Which column is the ground-truth label used in the paper?

Open YueCao94 opened this issue 4 years ago • 0 comments

Hi! This is a really nice work and I much love it! Thank you very much for making it open-sourced! I am trying to reproduce the results in your paper. But I am confused with the excel files in the 'calc_logprobs/output/' that are downloaded using 'demo_calc_logprobs.sh'.

1). I am using the file with title ended with 'autoregressive_results.csv'. And I saw 40 files there that matched the number in the paper. Am I correct here?

2). For some files, there are multiple columns that seem to be the ground-truth labels. For instance, in 'MTH3_HAEAESTABILIZED_Tawfik2015_MTH3_HAEAESTABILIZED_hmmerbit_plmc_n5_m30_f50_t0.2_r1-330_id100_b165_autoregressive_results.csv' file, I saw 6 columns with column name: 'Wrel_G3', 'Wrel_G7'.... Which one should I choose as the ground-truth label?
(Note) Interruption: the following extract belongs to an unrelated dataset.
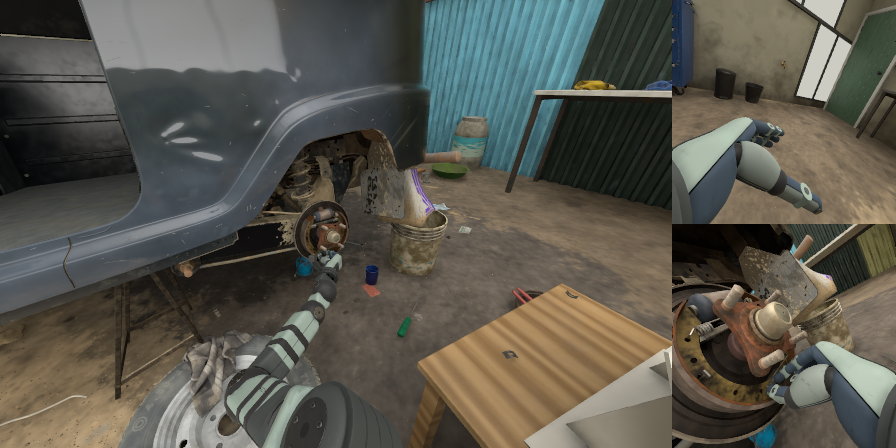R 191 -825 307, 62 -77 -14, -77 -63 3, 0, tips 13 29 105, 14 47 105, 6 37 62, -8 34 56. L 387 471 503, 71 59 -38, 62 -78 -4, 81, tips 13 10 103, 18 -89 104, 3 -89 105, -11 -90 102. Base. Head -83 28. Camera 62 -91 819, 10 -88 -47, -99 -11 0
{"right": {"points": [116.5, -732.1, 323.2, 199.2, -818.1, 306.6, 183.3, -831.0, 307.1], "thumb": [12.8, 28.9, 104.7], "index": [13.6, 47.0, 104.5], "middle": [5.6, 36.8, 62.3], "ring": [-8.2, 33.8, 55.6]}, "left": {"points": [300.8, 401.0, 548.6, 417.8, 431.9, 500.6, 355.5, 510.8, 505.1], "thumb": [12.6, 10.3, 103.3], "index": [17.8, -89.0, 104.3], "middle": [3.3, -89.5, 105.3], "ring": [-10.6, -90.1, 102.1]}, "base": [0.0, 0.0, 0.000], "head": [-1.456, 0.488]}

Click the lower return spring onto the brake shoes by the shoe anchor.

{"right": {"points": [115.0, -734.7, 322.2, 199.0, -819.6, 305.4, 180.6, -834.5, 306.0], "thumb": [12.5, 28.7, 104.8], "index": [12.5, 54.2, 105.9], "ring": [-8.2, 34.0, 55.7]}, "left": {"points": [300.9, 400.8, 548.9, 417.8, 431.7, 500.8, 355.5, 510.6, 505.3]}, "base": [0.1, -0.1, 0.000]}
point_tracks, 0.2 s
3). I saw in some rows, the ground-truth column has empty value, should I directly remove them? Moreover, in some files, there are no-mutation columns like 'A16A' or 'C173C', should I also remove them? (e.g. CALM1_HUMAN_Roth2017_autoregressive_results.csv ) If not, I saw some files have 0 ground-truth label for those no-mutation sample but some files have 1, which really confused me considering that it is log of ratio...

4). Based on the paper, I think the model 'mutation_effect_prediction_all_mean_channels-48''s performance is finally reported in the paper, right?

Again, thanks a lot for sharing those data and I will be much appreciative if you could help me! Thanks!

Aug 24 '21 03:08 YueCao94